Беседа братьев затянулась за полночь. На другой день, продолжая путешествие, Виктор с Аполлинарием проезжали сорокаверстный Илецкий волок, прославленную Шишкиным корабельную рощу. Могучие сосны стояли не шелохнувшись в дреме солнечного осеннего дня…
Проехали еще немного и попали будто в заколдованный лес. Опаленные пожаром, сухие снизу доверху сосны, как когтистые скрюченные лапы, простирали навстречу путникам свои сучья. Здесь братья сделали привал. С любопытством наблюдал Виктор Михайлович, как Аполлинарий достал ящик с красками, расставил этюдник и стал наносить на холст живописный набросок.

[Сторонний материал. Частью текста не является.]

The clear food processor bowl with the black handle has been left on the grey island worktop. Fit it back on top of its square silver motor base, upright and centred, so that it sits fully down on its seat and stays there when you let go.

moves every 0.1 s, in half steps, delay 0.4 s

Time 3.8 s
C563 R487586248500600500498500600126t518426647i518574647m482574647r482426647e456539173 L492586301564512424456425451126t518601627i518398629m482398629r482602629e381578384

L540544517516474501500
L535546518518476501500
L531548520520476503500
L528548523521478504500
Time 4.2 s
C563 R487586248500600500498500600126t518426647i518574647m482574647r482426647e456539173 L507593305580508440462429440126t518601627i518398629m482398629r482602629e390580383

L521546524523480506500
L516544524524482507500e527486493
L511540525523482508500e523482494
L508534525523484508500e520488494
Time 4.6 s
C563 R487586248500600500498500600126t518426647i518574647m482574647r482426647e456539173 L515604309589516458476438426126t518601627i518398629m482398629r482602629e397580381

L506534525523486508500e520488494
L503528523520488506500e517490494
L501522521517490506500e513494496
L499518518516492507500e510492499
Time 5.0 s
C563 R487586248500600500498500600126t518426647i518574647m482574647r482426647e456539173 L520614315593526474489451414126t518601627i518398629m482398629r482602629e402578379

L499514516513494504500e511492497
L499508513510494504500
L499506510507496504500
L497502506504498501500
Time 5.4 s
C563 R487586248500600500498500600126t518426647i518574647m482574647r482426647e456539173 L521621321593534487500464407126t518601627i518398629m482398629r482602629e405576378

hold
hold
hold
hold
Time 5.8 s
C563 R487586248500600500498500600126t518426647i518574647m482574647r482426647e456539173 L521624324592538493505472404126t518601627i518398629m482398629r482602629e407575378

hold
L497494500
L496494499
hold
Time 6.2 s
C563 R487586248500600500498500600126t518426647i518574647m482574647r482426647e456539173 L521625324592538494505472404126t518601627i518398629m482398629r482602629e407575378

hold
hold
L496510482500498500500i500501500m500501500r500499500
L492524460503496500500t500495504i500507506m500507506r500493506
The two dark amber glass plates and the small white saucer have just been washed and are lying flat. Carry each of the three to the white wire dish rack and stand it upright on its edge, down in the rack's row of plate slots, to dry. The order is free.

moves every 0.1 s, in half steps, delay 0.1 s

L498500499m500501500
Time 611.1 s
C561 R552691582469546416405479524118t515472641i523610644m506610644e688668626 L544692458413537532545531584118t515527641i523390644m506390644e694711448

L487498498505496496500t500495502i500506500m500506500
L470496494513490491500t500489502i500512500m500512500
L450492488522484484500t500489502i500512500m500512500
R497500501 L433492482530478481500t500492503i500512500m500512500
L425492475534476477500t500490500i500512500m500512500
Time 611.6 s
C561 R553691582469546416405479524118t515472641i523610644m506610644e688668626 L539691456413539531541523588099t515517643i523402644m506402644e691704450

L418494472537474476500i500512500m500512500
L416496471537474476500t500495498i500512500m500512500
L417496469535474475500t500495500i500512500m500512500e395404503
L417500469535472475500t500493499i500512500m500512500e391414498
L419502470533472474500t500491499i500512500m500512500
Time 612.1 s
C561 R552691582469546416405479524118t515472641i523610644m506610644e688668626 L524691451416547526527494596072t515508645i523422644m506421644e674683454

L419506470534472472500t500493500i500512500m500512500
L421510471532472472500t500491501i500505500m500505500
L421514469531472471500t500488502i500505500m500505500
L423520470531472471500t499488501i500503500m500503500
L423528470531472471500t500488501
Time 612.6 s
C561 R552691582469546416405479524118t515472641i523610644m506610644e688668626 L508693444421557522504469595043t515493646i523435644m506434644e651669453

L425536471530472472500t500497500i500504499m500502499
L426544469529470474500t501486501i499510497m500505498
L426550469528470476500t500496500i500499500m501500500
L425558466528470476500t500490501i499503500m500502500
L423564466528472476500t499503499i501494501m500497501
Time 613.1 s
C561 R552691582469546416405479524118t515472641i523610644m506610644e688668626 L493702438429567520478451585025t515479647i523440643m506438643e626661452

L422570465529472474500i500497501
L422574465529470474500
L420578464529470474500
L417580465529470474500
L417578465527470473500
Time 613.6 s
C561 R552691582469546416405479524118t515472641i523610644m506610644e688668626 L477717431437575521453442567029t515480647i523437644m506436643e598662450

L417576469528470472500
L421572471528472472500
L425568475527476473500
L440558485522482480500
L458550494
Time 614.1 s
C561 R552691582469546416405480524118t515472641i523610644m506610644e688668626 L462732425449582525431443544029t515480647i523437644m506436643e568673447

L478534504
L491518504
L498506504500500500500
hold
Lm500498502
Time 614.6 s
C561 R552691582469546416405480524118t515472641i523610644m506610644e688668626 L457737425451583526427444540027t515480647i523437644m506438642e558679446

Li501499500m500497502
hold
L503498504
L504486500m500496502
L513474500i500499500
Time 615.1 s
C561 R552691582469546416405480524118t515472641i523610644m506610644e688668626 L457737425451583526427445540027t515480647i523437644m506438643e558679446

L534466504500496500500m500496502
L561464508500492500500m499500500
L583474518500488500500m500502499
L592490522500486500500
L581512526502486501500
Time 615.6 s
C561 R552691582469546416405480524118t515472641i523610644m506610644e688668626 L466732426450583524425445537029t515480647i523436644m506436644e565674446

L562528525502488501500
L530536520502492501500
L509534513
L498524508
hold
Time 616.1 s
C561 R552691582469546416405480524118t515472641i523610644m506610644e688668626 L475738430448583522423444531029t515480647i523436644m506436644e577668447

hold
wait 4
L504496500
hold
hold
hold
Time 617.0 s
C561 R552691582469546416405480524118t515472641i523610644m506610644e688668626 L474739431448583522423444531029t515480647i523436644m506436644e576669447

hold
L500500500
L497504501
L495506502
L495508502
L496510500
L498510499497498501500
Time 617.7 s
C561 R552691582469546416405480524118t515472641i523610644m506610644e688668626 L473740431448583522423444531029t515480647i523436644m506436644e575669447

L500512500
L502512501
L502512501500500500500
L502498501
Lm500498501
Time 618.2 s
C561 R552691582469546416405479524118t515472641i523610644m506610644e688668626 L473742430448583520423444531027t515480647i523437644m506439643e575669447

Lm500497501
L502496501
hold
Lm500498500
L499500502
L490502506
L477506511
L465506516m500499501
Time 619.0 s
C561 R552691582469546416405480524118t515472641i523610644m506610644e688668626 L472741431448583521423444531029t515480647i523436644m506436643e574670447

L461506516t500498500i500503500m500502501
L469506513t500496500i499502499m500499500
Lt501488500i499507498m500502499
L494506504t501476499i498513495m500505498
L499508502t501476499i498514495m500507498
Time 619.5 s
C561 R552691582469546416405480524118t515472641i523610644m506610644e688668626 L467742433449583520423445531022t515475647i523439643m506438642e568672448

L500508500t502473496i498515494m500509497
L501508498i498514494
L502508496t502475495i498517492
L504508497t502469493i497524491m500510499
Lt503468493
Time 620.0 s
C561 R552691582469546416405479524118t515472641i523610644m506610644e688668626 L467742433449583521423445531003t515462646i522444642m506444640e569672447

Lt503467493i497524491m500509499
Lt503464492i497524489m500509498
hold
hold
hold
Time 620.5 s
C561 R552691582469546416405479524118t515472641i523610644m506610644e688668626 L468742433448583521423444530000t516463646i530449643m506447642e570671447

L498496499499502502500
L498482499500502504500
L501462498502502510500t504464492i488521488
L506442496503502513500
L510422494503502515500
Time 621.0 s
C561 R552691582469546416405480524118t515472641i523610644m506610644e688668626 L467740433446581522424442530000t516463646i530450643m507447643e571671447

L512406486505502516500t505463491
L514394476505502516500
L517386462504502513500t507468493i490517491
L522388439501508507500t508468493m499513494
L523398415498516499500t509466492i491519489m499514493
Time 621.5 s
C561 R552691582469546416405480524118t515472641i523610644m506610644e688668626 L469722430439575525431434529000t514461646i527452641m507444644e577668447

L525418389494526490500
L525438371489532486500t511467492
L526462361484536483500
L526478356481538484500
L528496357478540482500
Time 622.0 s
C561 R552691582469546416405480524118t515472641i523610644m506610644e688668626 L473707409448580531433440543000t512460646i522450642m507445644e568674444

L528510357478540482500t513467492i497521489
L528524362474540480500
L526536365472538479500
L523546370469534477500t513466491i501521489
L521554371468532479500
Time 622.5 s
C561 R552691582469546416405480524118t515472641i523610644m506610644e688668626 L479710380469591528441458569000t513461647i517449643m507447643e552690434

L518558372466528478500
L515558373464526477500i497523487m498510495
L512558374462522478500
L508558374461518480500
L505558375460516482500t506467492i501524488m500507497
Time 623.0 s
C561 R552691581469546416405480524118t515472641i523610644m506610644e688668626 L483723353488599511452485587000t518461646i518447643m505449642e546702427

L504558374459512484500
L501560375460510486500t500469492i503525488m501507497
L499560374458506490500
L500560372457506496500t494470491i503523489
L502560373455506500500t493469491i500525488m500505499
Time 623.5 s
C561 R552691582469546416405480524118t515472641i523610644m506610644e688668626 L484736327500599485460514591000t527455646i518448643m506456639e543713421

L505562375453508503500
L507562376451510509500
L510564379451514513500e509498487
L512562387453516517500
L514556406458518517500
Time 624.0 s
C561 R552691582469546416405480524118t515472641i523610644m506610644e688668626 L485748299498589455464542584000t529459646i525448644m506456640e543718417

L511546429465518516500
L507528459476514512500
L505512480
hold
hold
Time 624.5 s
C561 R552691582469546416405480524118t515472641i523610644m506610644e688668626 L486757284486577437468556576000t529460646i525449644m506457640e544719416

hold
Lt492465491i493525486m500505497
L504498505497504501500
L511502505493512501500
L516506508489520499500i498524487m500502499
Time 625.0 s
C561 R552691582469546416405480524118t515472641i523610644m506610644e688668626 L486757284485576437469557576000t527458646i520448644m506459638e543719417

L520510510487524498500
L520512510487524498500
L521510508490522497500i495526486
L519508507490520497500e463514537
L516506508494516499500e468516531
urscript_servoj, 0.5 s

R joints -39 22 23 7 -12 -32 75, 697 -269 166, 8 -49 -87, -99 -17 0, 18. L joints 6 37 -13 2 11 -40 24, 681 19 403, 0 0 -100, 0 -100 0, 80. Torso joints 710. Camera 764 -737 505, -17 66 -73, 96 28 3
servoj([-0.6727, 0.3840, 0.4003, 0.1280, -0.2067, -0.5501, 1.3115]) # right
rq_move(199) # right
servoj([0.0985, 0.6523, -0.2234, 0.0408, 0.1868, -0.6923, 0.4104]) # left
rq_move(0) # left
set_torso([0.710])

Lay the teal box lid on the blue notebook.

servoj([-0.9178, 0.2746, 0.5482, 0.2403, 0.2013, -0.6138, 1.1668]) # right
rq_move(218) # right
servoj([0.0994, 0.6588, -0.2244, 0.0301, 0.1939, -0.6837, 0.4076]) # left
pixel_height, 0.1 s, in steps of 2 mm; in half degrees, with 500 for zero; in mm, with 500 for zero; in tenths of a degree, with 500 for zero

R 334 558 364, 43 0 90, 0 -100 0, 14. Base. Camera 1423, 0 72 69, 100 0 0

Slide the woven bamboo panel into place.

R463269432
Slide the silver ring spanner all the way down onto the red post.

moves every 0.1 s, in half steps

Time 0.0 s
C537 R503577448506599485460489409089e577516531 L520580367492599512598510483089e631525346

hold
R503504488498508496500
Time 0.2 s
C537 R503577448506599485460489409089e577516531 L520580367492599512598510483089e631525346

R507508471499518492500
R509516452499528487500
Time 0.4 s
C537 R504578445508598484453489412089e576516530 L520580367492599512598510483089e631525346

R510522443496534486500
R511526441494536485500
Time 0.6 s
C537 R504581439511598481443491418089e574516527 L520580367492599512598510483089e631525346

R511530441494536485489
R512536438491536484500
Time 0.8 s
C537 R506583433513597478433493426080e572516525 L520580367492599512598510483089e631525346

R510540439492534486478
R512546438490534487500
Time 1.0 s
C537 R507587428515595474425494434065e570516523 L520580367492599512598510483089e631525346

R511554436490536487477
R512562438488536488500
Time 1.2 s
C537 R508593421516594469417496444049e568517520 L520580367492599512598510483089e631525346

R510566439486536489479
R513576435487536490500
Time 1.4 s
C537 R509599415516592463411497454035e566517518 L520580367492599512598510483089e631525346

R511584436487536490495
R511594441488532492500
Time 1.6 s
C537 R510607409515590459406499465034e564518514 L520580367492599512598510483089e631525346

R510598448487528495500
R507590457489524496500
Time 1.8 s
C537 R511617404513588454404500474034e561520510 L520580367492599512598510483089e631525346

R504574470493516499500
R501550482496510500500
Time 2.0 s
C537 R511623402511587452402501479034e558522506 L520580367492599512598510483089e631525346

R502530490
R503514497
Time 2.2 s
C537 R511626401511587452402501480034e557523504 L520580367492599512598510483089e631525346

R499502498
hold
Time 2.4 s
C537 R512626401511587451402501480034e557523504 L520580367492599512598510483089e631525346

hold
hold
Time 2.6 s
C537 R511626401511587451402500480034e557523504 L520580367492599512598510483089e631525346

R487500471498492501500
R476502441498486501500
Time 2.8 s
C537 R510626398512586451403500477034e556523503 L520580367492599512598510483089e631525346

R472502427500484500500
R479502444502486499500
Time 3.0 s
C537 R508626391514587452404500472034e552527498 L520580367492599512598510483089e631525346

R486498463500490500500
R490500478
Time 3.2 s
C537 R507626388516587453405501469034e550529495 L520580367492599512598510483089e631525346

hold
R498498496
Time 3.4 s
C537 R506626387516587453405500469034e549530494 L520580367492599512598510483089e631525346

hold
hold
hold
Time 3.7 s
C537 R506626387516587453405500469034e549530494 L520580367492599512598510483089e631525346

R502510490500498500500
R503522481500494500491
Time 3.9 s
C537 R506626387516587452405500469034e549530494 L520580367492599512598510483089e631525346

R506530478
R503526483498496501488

Через несколько минут старший брат впервые совершенно ясно почувствовал, что Аполлинарий как пейзажист едва ли не превзойдет его: такой живой уголок леса глядел с маленького холста, что Виктор только диву давался.
Поразило Виктора Михайловича и то, что Аполлинарий смотрел на природу совсем другими глазами, чем он, обучавший его. Пиши этот лес Виктор, он показал бы прежде всего его сказочность, волшебность, и этот серо-седой мох, скрюченные когти иссохших деревьев. Он назвал бы этюд «Сад Кащея бессмертного» или что-нибудь в этом роде.
Аполлинарий же уселся так, чтобы видеть ближнюю поляну, растущую там в изобилии густую сочную траву с ромашками и клевером, и только показал уголок «зачарованного» леса, чтобы лучше оттенить веселые щедрые краски поля от сумрачно-мертвого запустения леса.
Написал он и сугробы облаков, горделиво проплывающих по слепяще синему небу, что в голову не пришло бы Виктору, и многое другое, чего не заметил бы старший брат.
Горячо похвалив смущенного Аполлинария, Виктор дал себе слово, что сделает из него художника.